This study analyzed the association between hyperglycemia and survival during adjuvant chemotherapy in breast cancer patients without diabetes. In this study, hyperglycemia occurred in 19.4% of enrolled patients, and there were significant differences in age, HTN, BMI, SLNB, N stage, and total steroid dosage between the euglycemia and hyperglycemia groups. The 5-year RFS rates were 92.0% and 82.3% in the euglycemia and hyperglycemia groups, respectively, with the hyperglycemia group showing a statistically significantly lower rate. The 5-year OS rates were 94.6% and 92.0% in the euglycemia and hyperglycemia groups, respectively, so the 5-year OS rate was lower in the hyperglycemia group than in the euglycemia group, although there was no statistically significant difference between the 2 groups. In this regard, a retrospective cohort study of cervical cancer patients without diabetes also reported that hyperglycemia during neoadjuvant chemotherapy acted as a negative prognostic factor that reduces recurrence-free survival and cancer-specific survival [18]. Hyperglycemia was also found to be a poor prognostic factor for 5-year OS and RFS in acute lymphocytic leukemia patients without diabetes [19].

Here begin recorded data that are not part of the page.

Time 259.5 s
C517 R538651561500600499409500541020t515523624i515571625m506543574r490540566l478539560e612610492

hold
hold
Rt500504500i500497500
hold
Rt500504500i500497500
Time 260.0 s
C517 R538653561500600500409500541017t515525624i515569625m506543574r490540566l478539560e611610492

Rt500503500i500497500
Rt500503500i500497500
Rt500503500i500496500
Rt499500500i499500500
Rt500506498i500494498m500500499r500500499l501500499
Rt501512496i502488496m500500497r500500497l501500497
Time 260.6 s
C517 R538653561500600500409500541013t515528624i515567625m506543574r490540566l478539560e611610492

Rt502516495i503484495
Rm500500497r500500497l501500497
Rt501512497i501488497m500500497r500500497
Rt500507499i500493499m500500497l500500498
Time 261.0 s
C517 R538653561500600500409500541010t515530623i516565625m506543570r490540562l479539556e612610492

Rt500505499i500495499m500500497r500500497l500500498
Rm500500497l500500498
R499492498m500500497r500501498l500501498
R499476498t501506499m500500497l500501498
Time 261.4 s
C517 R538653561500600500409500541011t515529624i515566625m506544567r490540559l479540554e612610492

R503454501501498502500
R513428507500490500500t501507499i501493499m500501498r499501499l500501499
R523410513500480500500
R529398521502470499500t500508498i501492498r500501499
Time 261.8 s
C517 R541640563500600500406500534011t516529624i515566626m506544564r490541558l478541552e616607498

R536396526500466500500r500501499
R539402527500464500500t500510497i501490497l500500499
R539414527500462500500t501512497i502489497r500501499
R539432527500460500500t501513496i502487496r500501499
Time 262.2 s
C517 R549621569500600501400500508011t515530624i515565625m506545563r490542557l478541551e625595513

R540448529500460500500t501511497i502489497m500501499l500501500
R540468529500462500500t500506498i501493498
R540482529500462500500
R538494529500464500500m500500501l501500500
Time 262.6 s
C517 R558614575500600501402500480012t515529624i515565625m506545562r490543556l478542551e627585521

With respect to biological mechanisms based on which hyperglycemia leads to poor cancer outcomes, the following mechanisms have been reported to be involved in the association between hyperglycemia and cancer outcomes. First, in the hyperglycemic condition, the production of pro-inflammatory factors, such as interleukin-6, tumor necrosis factor-α, and cyclooxygenase-2, is increased. These factors stimulate oncogene expression, cell cycle regulation, and breast tumor cell proliferation [20]. Second, hyperglycemia increases tumor cell invasion and metastasis. In human lung epithelial cells, the expression of heme oxigenase-1 (HO-1) in cells is increased by high glucose concentrations [21]. HO-1 increases the expression of cluster of differentiation 147 and matrix metalloproteinase-9 protein, which are involved in tumor cell invasion, thereby indicting tumor cell invasion [22]. Third, hyperglycemia increases hydrogen peroxide levels in vivo and in vitro, thereby promoting the migration of cancer cells [23]. Fourth, hyperglycemia inhibits p53 apoptotic activity, thus inducing cell apoptotic resistance [24].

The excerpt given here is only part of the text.